Joel and Tiago are late and I end up waiting around the bar for about an hour. The bar is livelier tonight and Liduska is busy, but I run into a grad student that Joel and I know from home, Anya, and I hang out with her until the rest of the band arrives.

The first set is a little rough, but apparently it’s decent enough that someone in the audience offers to buy the band a bottle of whatever we want. Liduska refuses to let us pick something cheap, and I feel a little bit bad about it at first, but the manager, Lucia, tells us that the guy has been being an asshole all night, so Tiago and I (Joel abstains) settle on a bottle of Jack. After a couple of drinks, we hit the stage for our second set and nail it. The audience is wild and we end up playing three encores totaling almost another hour.

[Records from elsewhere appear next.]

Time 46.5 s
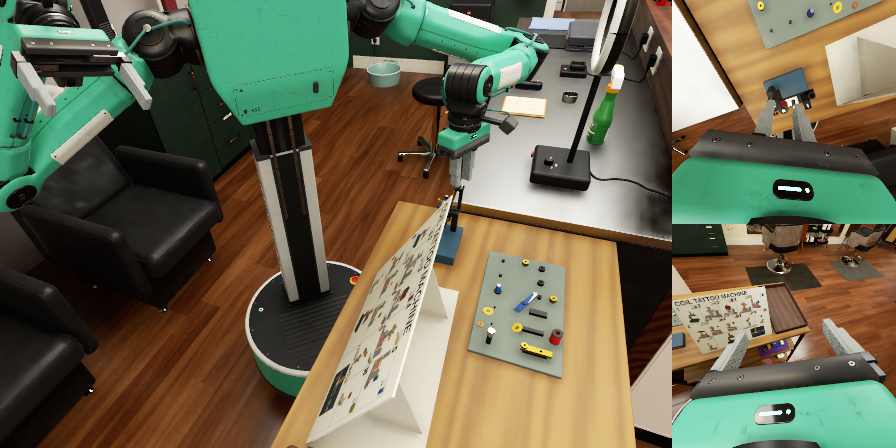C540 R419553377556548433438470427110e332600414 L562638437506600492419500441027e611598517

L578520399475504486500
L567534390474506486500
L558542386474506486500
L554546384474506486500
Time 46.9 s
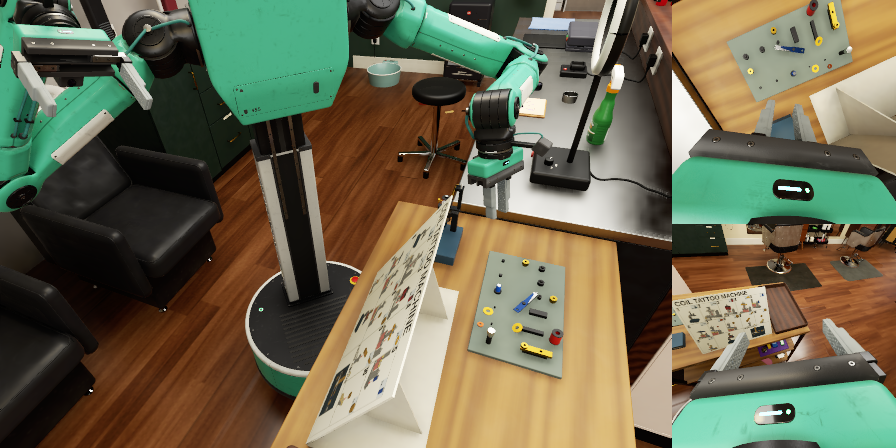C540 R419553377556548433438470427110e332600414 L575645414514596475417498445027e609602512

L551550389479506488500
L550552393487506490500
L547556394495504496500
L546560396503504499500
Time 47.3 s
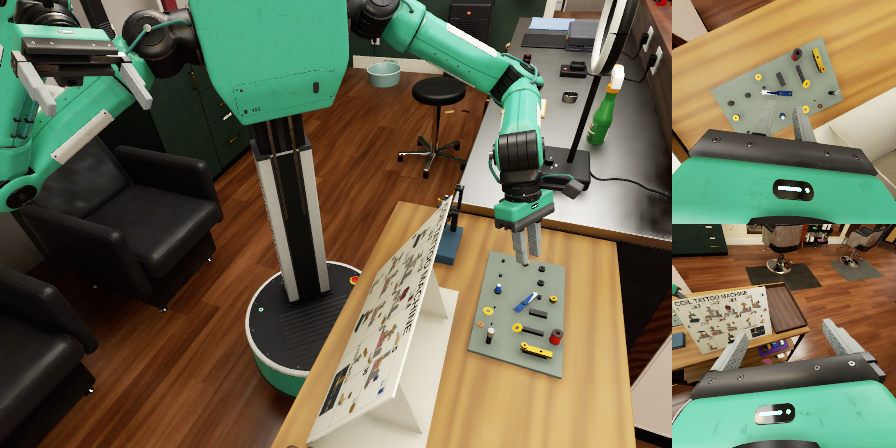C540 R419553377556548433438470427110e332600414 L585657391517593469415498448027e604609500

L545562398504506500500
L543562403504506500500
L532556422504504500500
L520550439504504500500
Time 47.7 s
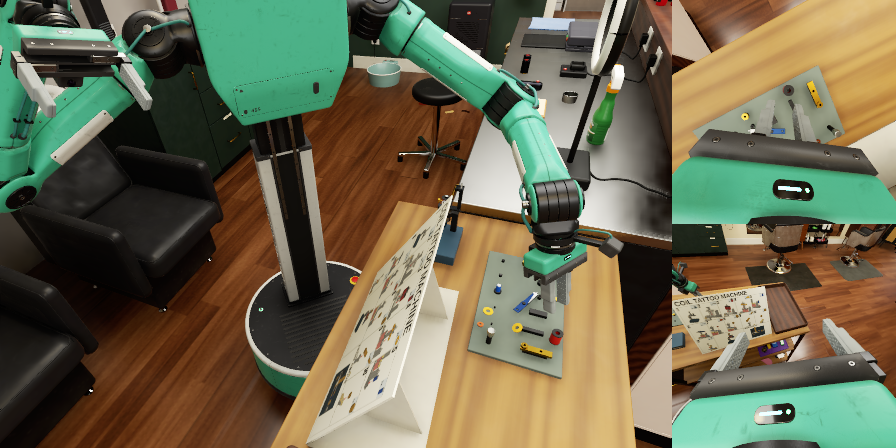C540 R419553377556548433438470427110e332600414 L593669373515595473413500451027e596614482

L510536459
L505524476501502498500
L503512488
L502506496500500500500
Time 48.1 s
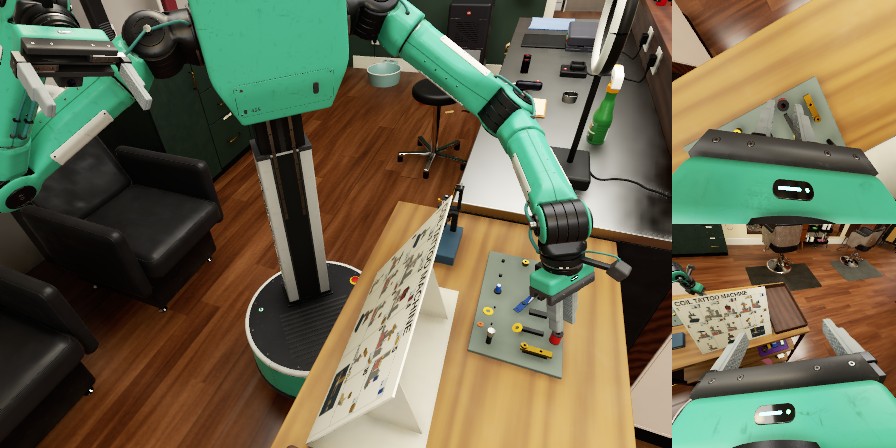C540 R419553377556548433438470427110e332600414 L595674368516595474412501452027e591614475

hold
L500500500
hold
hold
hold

Joel goes back to the hotel shortly after our set, but Tiago and I hang out until 4 or 5, and after everyone else has cleared out and we’ve watched the sunrise on the river, Liduska and one of the bartenders, Ron, take us to a “nonstop” bar. We’re the only ones there when we arrive, but more people start coming in by 7 or so. Who’s going to bars at 7am? Characters, obviously. An elderly woman who says that her son is a famous Czech film star tells me that I have “beautiful Jewish lips” while the bartender, who looks like she has the worst hangover of anyone in the place, tries and fails to get a guitarist to stop playing and belting horrible By The Way era Chili Peppers.

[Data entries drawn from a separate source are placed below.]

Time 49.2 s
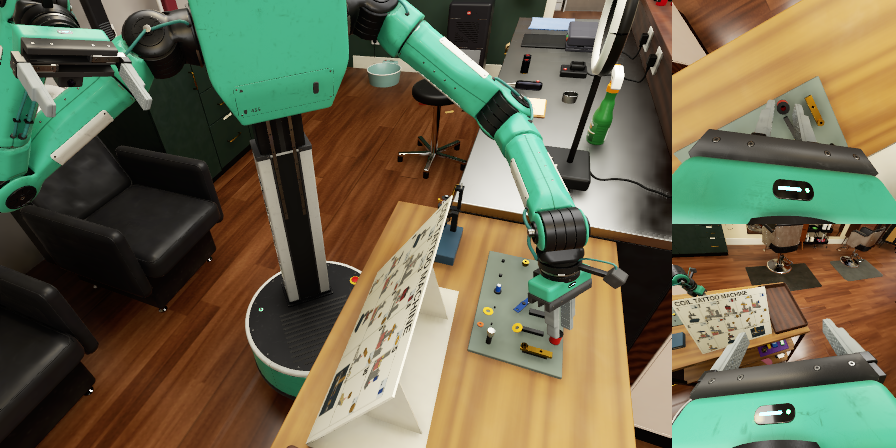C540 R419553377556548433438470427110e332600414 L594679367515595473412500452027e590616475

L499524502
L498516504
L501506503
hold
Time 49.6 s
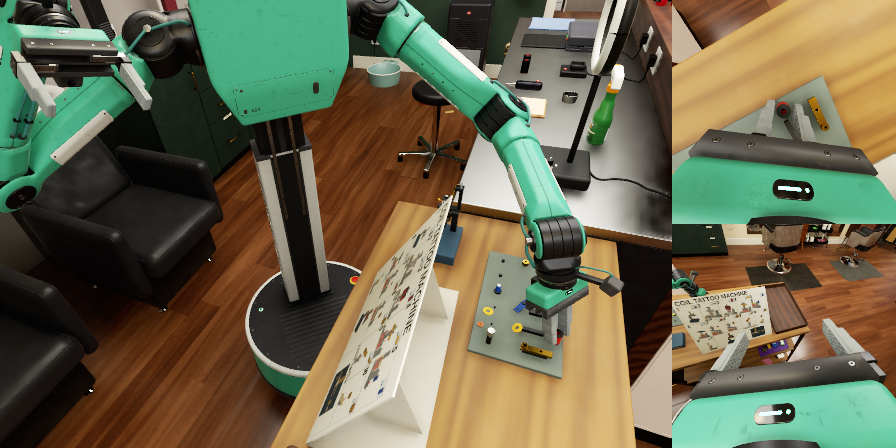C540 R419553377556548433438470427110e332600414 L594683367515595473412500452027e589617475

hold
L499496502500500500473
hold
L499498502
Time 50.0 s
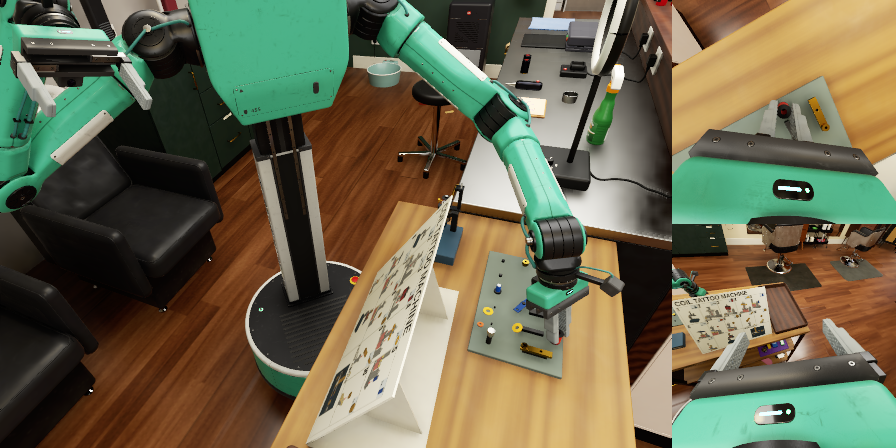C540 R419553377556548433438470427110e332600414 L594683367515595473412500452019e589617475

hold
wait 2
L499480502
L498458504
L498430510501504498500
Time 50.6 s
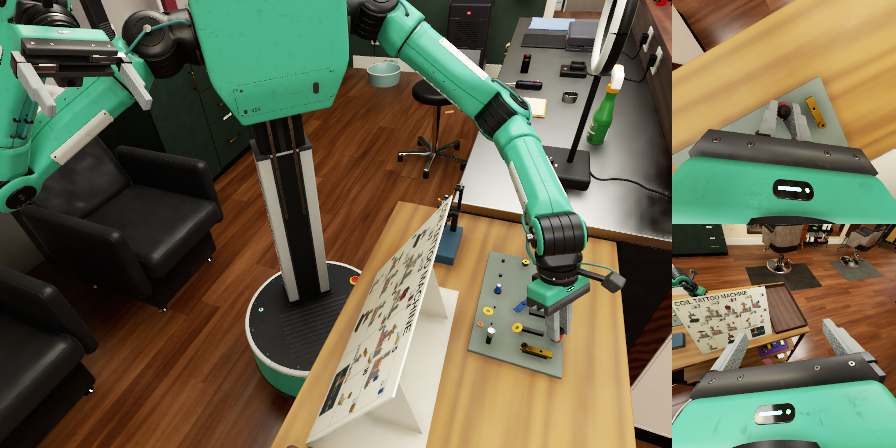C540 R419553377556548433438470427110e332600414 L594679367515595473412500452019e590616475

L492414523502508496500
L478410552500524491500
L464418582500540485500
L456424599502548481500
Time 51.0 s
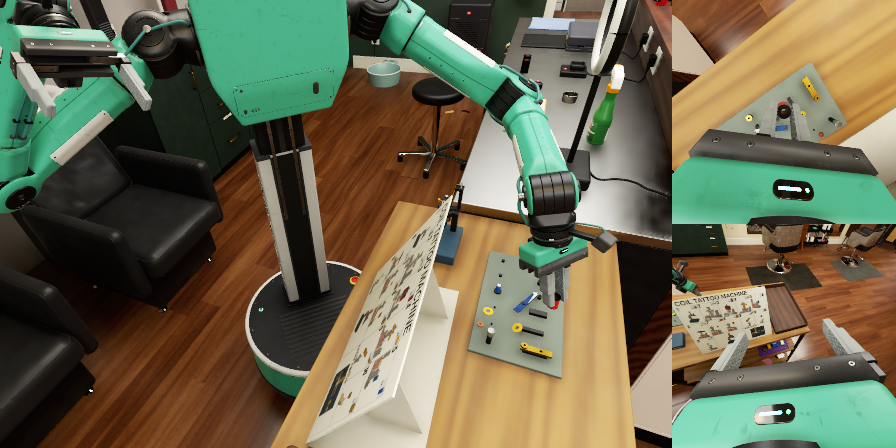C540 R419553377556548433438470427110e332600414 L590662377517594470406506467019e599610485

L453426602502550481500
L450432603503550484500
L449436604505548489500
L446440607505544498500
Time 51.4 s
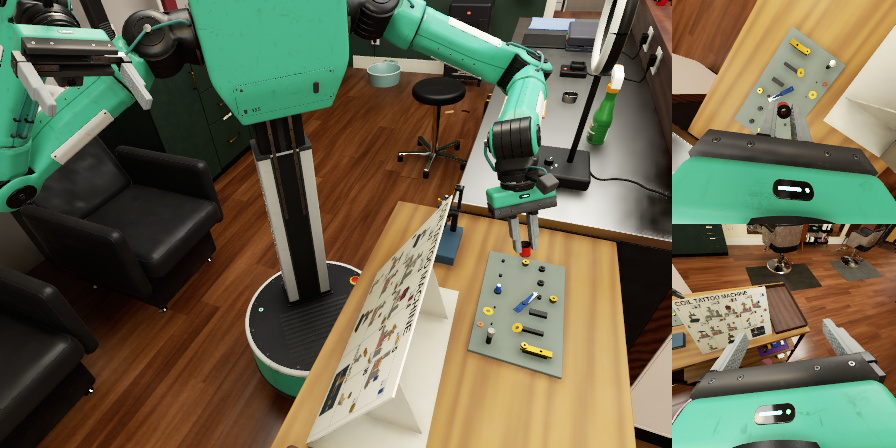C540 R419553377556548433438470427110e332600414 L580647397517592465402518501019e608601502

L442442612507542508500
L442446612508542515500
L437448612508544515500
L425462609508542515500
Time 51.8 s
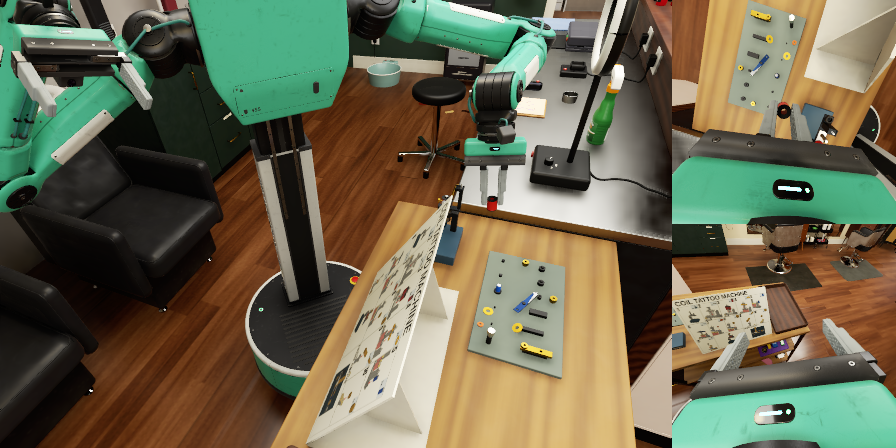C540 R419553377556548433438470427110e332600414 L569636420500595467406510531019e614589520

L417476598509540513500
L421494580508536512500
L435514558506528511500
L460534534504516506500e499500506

2010 05 29 22.24.05 NEW KIDS ON THE BLOC

When we leave, around 8, the streets are surprisingly busy for so early on a Saturday, and Liduska tells us that it’s because today is an election day. We hang out in a park for a little while. Ron throws Liduska in a fountain and I get pulled in trying to help her out. Tiago doesn’t want to get wet, but he leans over to “wet his hair” and ends up losing his balance and falling in completely and almost drowning in two feet of water and only then do I realize how gone he is.

Ron runs off and comes back a few minutes later with milkshakes for breakfast. Liduska invites us all back to her apartment, but I have some vague recollection that Joel mentioned having another rehearsal today at 11 (in like an hour), so we go back to the hotel. On the way, soaking wet, we cross paths with the nonstop bartender, who laughs out loud at us.